In the figure, 2 is a casing, 3 is a fixed iron core, 31 is a base, 3
Reference numeral 3 denotes a cylindrical portion, 34 denotes a suction surface, 4 denotes a movable iron core, 42 denotes a straight outer wall surface, 52 denotes a valve body (actuator portion), 6 denotes an exciting coil portion, 8 denotes a non-magnetic portion, 8s denotes a start end, and 8f. Indicates the end.

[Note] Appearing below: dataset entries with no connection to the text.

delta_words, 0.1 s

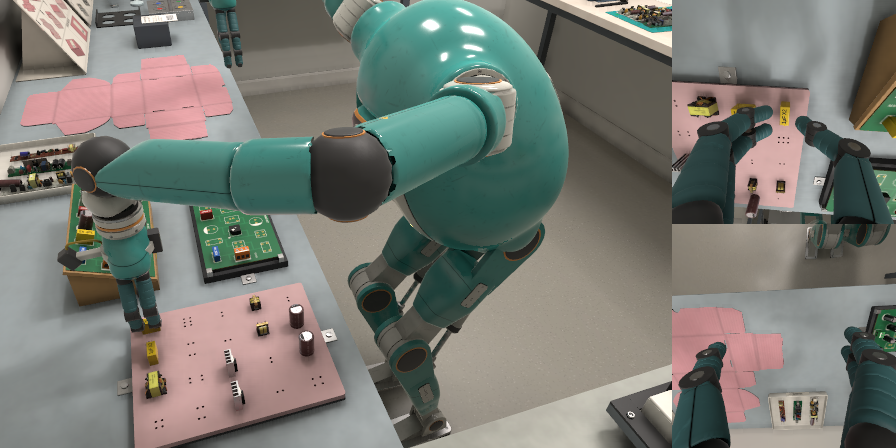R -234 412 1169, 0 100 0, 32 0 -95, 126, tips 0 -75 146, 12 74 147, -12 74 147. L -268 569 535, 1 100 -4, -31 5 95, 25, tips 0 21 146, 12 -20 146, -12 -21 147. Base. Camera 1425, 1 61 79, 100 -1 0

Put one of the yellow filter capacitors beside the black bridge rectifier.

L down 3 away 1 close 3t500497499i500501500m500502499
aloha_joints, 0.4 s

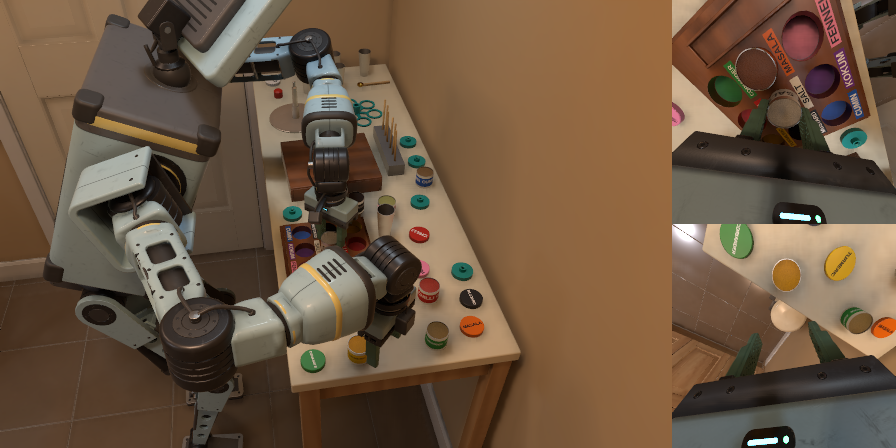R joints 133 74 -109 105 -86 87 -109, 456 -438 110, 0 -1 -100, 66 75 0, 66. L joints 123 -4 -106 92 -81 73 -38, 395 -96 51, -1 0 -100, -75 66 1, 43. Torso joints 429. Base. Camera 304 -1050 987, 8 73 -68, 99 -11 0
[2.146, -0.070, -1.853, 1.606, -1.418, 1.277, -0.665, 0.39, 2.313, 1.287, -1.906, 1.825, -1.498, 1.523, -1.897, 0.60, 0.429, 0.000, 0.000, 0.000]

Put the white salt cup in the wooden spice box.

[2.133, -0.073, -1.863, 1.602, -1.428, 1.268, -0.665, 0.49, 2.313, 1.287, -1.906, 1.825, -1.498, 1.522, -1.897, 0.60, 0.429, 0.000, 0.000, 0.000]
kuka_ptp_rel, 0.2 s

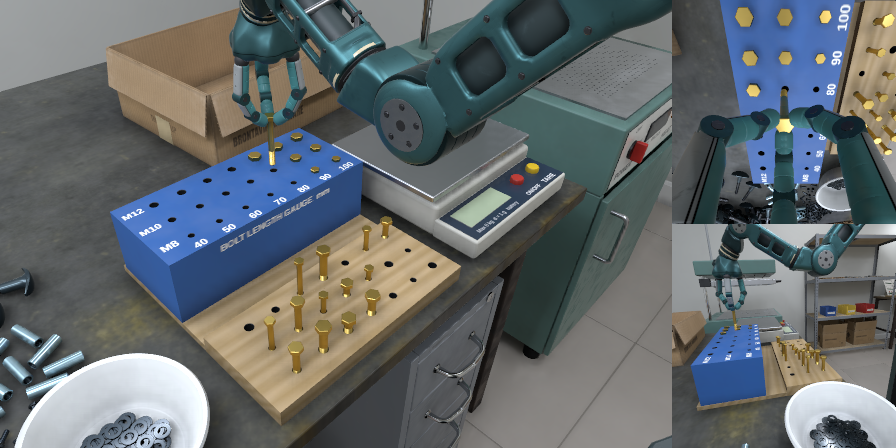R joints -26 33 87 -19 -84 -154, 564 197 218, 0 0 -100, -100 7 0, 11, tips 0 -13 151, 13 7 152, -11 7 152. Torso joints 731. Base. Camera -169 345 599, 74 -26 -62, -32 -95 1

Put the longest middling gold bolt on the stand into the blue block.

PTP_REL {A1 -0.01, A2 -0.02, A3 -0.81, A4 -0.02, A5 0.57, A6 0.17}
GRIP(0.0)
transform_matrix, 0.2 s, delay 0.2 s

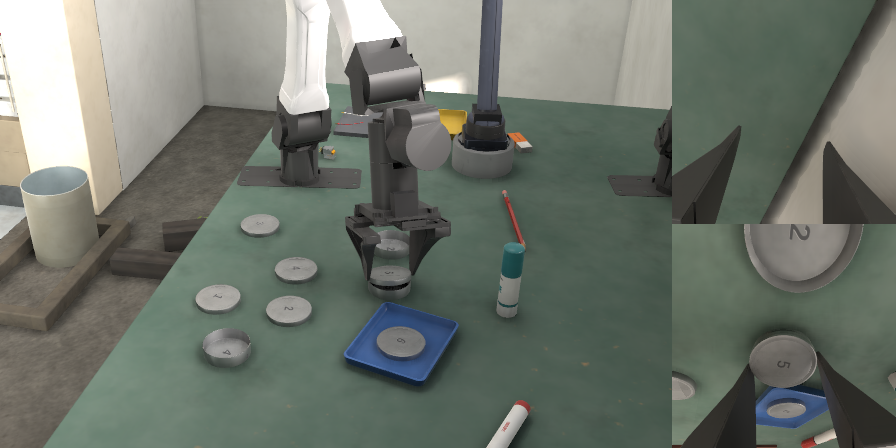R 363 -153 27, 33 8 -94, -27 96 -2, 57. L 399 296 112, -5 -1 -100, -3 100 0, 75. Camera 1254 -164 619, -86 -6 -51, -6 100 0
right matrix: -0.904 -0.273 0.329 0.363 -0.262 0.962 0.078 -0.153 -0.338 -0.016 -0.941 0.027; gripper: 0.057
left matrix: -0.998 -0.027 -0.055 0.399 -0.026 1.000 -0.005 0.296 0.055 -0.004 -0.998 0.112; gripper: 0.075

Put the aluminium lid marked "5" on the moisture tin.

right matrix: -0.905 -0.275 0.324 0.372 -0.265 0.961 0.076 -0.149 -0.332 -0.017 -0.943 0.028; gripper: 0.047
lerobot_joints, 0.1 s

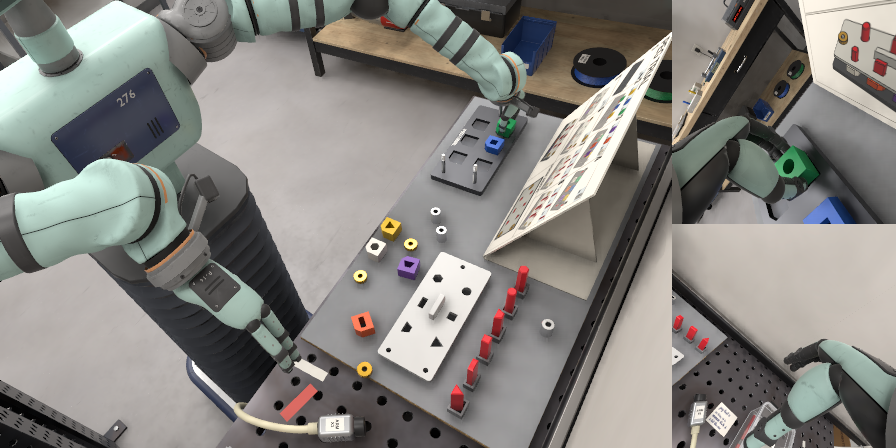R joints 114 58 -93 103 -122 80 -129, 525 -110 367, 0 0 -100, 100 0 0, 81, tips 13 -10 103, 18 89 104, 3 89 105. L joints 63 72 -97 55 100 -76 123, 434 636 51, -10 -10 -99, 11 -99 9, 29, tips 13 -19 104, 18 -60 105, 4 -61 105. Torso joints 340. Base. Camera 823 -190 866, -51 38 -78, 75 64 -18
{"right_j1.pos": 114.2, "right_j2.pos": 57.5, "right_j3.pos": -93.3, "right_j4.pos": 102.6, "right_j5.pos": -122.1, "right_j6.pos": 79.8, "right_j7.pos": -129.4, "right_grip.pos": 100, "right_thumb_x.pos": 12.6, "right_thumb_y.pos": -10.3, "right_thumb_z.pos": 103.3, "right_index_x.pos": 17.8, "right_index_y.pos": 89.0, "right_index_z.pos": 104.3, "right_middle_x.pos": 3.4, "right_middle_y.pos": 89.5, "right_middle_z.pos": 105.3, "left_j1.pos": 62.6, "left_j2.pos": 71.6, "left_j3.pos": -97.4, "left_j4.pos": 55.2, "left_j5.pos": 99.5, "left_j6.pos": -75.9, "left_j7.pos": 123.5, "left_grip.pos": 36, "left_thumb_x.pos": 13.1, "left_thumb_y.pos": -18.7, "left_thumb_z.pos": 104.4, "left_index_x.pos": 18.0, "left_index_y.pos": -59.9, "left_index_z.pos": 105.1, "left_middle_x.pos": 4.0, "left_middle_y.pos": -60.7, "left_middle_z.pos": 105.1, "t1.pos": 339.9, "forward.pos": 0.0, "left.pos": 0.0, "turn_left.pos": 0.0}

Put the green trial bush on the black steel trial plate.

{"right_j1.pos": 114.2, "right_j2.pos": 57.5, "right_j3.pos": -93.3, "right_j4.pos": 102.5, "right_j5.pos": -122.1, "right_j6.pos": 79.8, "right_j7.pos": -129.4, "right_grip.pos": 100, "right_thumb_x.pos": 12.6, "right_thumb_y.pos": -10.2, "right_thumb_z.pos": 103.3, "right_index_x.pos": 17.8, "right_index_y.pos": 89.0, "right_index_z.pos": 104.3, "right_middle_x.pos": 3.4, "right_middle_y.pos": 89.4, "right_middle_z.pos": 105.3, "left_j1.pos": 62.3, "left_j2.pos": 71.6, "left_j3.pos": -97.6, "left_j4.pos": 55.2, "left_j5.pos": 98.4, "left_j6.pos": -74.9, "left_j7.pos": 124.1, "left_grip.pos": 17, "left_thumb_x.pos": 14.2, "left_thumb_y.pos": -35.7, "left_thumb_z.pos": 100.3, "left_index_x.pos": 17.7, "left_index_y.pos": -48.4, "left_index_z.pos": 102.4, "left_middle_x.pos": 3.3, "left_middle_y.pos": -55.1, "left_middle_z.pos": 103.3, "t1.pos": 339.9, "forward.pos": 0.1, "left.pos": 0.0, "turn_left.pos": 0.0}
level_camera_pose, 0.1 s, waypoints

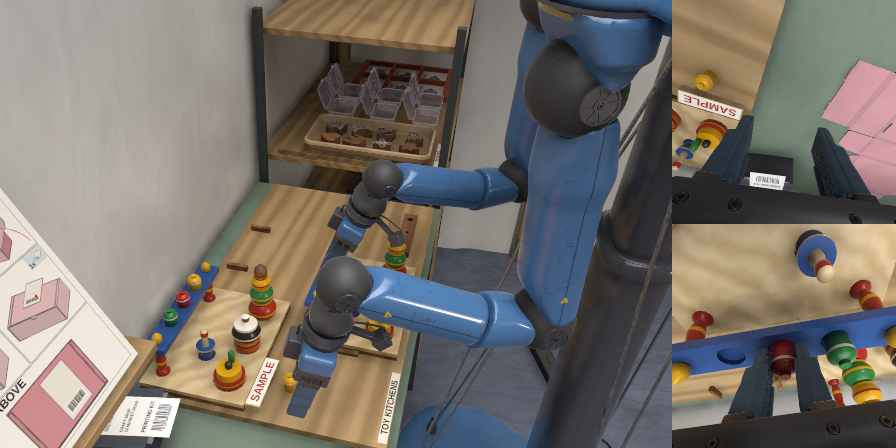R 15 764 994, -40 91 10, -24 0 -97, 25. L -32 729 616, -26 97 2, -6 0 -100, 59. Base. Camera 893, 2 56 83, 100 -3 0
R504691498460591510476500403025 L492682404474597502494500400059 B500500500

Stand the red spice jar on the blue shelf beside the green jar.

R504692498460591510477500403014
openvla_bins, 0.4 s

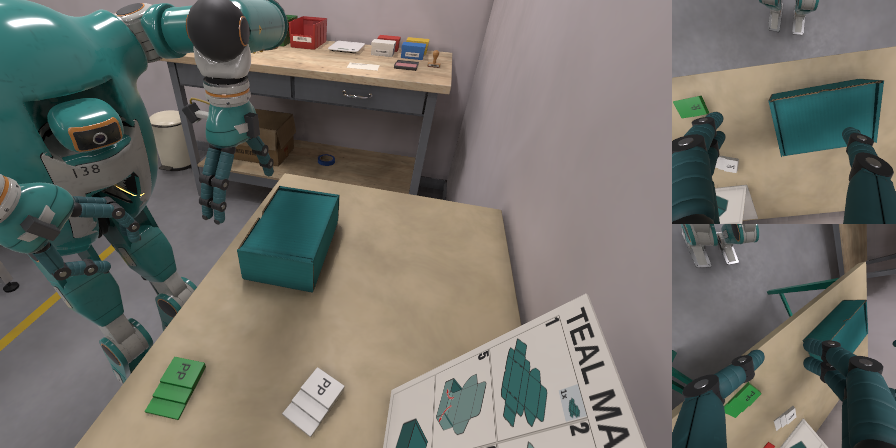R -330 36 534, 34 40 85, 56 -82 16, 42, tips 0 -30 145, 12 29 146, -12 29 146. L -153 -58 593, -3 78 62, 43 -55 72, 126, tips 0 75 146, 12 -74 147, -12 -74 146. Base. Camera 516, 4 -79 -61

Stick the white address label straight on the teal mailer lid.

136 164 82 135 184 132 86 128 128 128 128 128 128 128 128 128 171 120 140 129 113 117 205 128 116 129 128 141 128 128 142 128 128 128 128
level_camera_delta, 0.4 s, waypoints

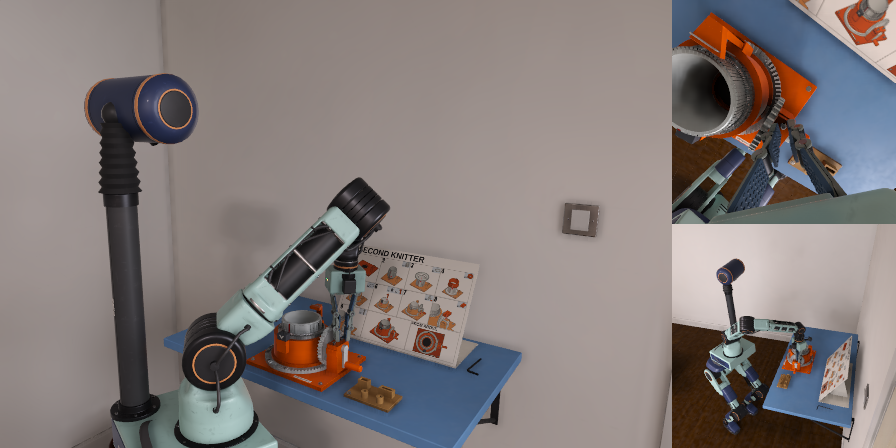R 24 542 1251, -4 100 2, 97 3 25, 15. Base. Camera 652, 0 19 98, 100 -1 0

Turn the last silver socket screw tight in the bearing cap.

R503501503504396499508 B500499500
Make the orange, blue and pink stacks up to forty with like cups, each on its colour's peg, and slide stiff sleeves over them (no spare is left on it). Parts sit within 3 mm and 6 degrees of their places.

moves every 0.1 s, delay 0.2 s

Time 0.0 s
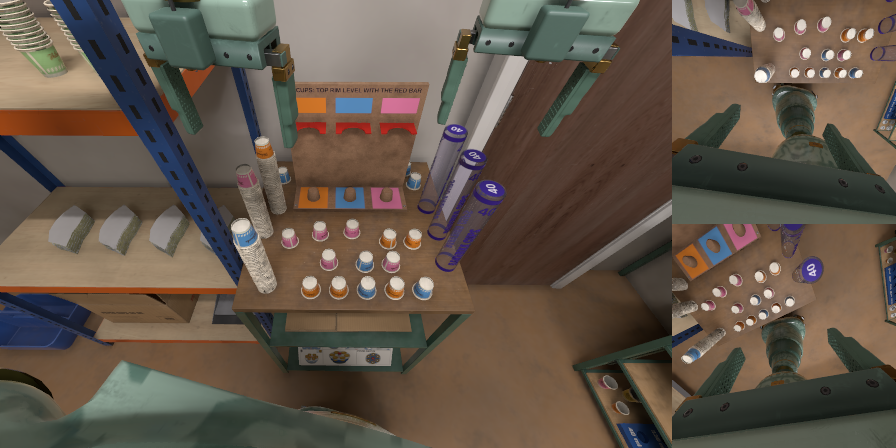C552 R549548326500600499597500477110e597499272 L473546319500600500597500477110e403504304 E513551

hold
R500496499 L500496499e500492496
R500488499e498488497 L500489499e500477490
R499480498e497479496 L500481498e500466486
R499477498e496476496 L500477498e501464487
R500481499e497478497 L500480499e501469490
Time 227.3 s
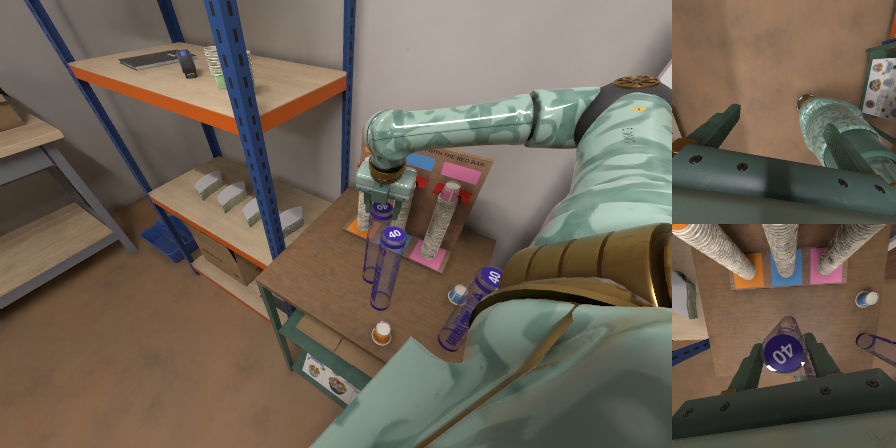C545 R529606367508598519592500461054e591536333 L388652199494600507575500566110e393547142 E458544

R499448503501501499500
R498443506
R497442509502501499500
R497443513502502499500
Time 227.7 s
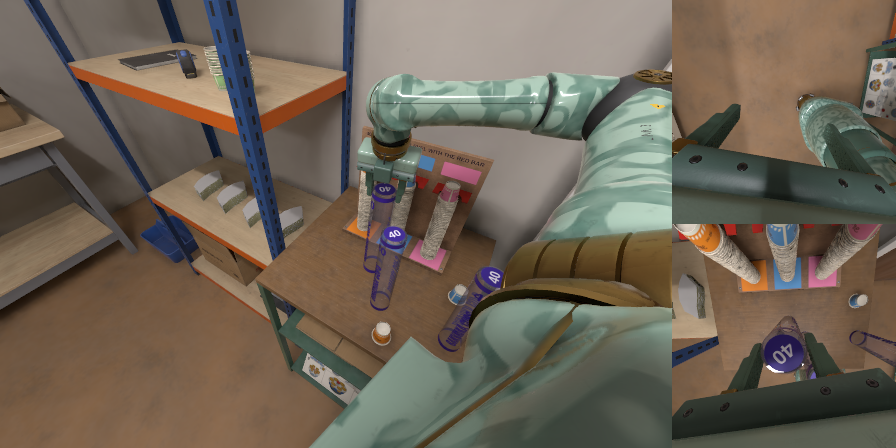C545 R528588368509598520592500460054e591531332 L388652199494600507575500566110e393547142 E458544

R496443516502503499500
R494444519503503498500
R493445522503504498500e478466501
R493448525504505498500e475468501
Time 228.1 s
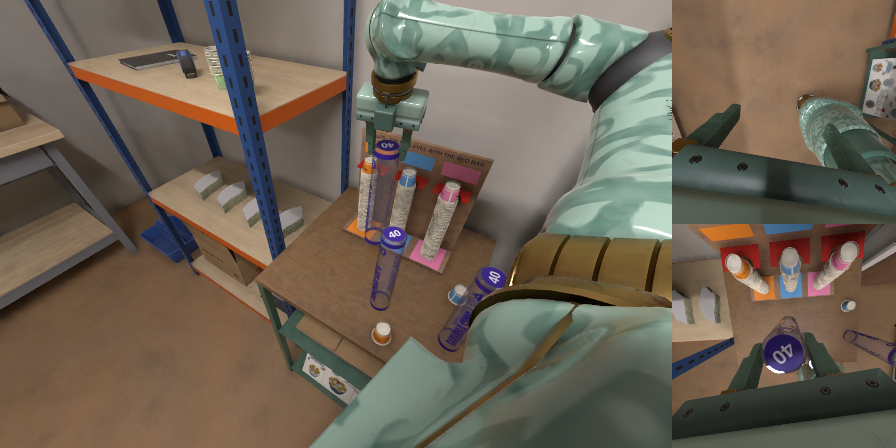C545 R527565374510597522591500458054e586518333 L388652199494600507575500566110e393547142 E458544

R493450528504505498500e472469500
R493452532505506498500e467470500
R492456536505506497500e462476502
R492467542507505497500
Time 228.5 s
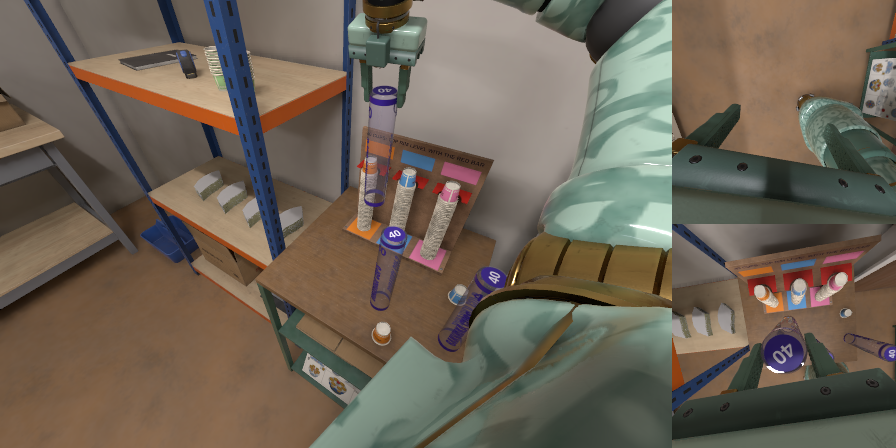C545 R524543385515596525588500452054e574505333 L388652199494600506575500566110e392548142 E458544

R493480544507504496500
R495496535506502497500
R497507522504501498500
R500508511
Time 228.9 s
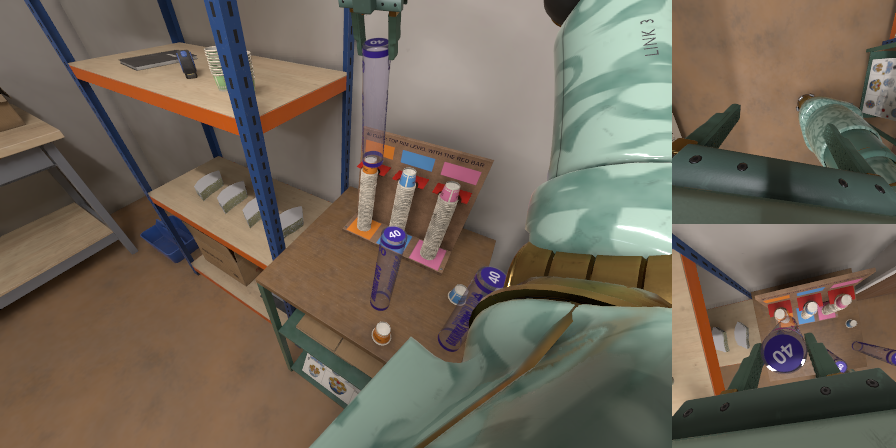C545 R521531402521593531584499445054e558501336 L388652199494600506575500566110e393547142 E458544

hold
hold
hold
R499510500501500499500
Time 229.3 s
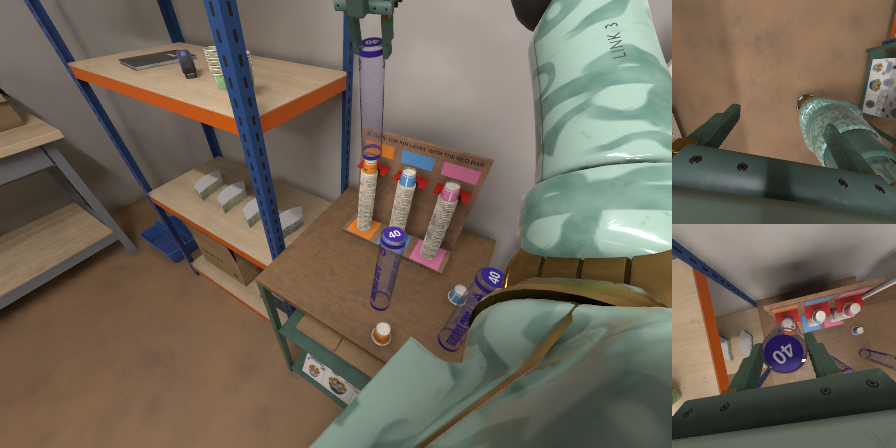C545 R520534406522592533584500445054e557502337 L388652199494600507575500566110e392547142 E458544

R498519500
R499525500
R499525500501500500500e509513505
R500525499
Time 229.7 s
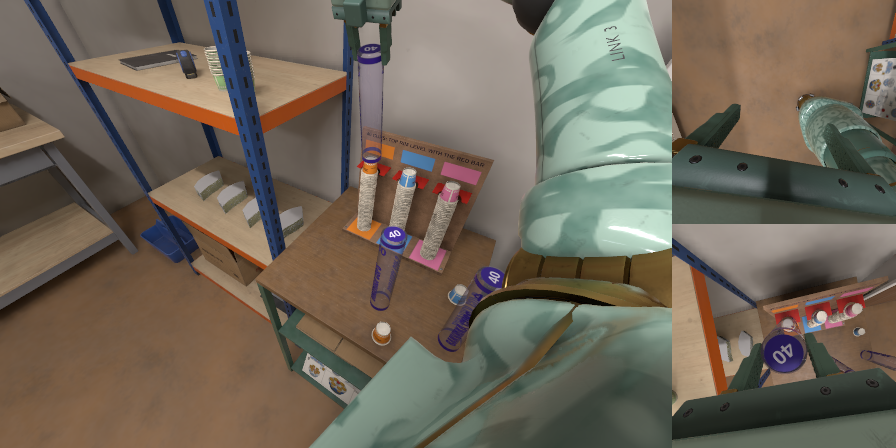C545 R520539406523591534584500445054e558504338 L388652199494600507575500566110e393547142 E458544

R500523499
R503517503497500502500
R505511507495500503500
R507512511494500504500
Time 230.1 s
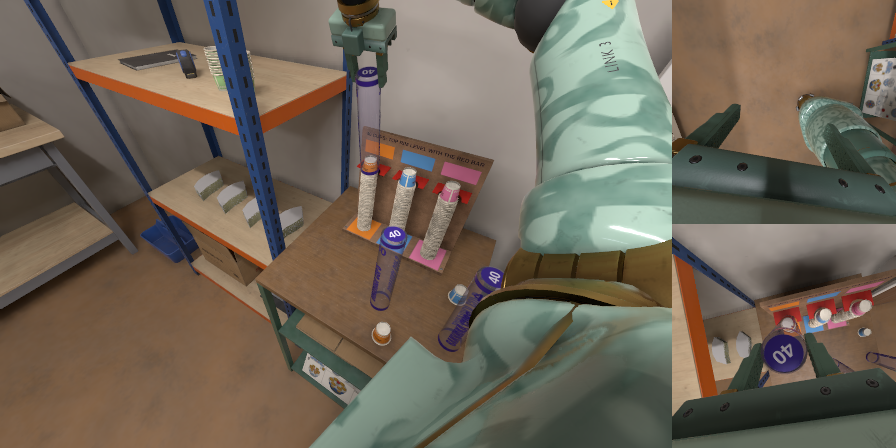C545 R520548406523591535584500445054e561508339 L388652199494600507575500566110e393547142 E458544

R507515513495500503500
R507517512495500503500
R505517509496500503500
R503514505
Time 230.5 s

 ──────────────────────────────────────────────────続 き Continuing from the front page (72) Inventor Ichiro Arita 2-1-1 Asahi-cho, Kariya-shi, Aichi Aisin Seiki Co., Ltd. (72) Inventor Naoki Kato 2-1-1 Asahi-cho, Kariya-shi, Aichi Aisin Seiki F term in reference (reference) 3H106 DA02 DA13 DA23 DB02 DB12 DB23 DB32 DC04 DC17 DD03 EE16 GA13

Claims (3)

[Claims] 1. A casing, comprising: a base disposed in the casing and having a suction surface extending in a direction perpendicular to an axis, and surrounding the suction surface along an axial length direction and with respect to a center axis. A fixed core provided with a cylindrical portion having a straight inner wall surface extending coaxially and a storage chamber partitioned by the straight inner wall surface; A movable outer surface that is movably arranged and has a straight outer wall surface extending along the straight inner wall surface of the tubular portion of the fixed iron core, and that is attracted to a suction surface side of a base of the fixed iron core; An iron core, an actuator portion connected to the movable iron core and connected to the movable iron core, an excitation coil portion that generates a magnetic flux that passes through the fixed iron core and the movable iron core when energized, the fixed iron core A ring is provided along the circumferential direction near the root of the cylindrical part of A ring-shaped non-magnetic portion that forms a magnetic path for attracting the movable iron core on the suction surface of the fixed iron core, wherein the non-magnetic portion has an axial length of 0.5 mm to 5 mm. .0 mm, and the axial length of the end of the straight outer wall of the movable iron core that is closer to the base side of the fixed iron core is set to 0 point, and the fixed iron core is set to be higher than the 0 point. A region closer to the base side of the fixed iron core is defined as a negative (-) region, and a region farther from the base side of the fixed iron core than the zero point is defined as a positive (+) region. When the end closer to the base side of the fixed iron core is set as the start end, the position of the start end of the non-magnetic portion is -1.4 mm to +0.5 mm.
An electromagnetic actuator device characterized by being set within the range of: 2. The electromagnetic actuator device according to claim 1, wherein the non-magnetic portion is made of a non-magnetic material integrally formed by melting and solidifying the fixed iron core. 3. The electromagnetic actuator device according to claim 1, wherein the end position of the non-magnetic portion is set in the positive (+) region.